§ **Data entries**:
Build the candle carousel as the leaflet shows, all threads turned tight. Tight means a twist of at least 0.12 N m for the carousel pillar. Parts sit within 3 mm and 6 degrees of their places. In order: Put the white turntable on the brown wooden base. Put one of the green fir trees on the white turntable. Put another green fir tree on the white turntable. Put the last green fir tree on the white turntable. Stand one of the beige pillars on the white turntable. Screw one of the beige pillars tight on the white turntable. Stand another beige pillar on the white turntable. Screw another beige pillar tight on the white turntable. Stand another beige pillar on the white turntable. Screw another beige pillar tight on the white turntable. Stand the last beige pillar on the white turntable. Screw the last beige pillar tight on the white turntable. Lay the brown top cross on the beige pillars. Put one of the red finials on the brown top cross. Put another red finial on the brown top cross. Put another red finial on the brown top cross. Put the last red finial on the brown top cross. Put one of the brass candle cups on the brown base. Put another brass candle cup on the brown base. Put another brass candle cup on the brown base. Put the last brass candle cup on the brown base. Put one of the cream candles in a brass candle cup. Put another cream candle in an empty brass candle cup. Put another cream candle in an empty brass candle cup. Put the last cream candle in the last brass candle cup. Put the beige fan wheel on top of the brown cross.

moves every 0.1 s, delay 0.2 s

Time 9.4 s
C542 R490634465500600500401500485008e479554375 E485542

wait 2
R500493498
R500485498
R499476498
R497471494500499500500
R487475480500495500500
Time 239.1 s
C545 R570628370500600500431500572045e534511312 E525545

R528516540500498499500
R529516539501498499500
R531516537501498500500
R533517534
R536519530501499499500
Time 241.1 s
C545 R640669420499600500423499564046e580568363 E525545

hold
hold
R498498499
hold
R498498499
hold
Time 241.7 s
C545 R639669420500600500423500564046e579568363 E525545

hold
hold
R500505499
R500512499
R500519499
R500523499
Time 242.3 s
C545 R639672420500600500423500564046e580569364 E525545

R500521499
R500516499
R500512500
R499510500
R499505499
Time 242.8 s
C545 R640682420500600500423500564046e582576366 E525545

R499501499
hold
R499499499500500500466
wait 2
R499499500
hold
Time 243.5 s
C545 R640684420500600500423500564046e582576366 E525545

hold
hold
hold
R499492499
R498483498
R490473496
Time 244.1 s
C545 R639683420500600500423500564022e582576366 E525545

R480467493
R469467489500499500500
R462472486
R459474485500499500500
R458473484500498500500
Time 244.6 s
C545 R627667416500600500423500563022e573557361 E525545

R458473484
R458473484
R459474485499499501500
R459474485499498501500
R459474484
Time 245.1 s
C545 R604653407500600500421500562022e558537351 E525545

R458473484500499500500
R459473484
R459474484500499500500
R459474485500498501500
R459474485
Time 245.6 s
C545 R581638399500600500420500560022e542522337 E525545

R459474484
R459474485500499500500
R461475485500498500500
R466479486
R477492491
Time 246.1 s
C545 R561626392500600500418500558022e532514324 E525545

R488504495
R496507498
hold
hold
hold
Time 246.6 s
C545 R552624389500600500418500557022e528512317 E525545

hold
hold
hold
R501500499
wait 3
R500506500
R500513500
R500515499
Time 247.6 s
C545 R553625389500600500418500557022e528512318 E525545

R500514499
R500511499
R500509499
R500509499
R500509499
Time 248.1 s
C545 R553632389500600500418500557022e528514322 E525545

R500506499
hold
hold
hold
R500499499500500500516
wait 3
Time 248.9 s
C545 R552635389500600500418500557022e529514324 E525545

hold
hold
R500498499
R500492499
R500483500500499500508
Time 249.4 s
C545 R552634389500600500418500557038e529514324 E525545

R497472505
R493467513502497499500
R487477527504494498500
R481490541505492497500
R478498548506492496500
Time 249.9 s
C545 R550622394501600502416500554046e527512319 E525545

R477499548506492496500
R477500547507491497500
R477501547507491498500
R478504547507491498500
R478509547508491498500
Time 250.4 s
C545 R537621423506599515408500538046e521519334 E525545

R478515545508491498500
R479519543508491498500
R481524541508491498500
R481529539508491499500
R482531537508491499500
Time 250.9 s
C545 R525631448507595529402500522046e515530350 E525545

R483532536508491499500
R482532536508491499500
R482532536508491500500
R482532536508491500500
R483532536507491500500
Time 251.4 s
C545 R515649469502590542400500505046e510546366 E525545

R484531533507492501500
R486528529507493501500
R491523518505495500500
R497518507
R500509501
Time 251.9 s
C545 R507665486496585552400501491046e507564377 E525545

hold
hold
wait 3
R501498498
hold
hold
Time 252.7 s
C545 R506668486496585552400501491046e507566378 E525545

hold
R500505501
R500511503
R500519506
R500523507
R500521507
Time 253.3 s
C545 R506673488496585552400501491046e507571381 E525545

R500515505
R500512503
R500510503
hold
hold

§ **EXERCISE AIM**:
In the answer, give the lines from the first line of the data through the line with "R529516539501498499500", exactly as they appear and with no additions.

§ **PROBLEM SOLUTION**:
Build the candle carousel as the leaflet shows, all threads turned tight. Tight means a twist of at least 0.12 N m for the carousel pillar. Parts sit within 3 mm and 6 degrees of their places. In order: Put the white turntable on the brown wooden base. Put one of the green fir trees on the white turntable. Put another green fir tree on the white turntable. Put the last green fir tree on the white turntable. Stand one of the beige pillars on the white turntable. Screw one of the beige pillars tight on the white turntable. Stand another beige pillar on the white turntable. Screw another beige pillar tight on the white turntable. Stand another beige pillar on the white turntable. Screw another beige pillar tight on the white turntable. Stand the last beige pillar on the white turntable. Screw the last beige pillar tight on the white turntable. Lay the brown top cross on the beige pillars. Put one of the red finials on the brown top cross. Put another red finial on the brown top cross. Put another red finial on the brown top cross. Put the last red finial on the brown top cross. Put one of the brass candle cups on the brown base. Put another brass candle cup on the brown base. Put another brass candle cup on the brown base. Put the last brass candle cup on the brown base. Put one of the cream candles in a brass candle cup. Put another cream candle in an empty brass candle cup. Put another cream candle in an empty brass candle cup. Put the last cream candle in the last brass candle cup. Put the beige fan wheel on top of the brown cross.

moves every 0.1 s, delay 0.2 s

Time 9.4 s
C542 R490634465500600500401500485008e479554375 E485542

wait 2
R500493498
R500485498
R499476498
R497471494500499500500
R487475480500495500500
Time 239.1 s
C545 R570628370500600500431500572045e534511312 E525545

R528516540500498499500
R529516539501498499500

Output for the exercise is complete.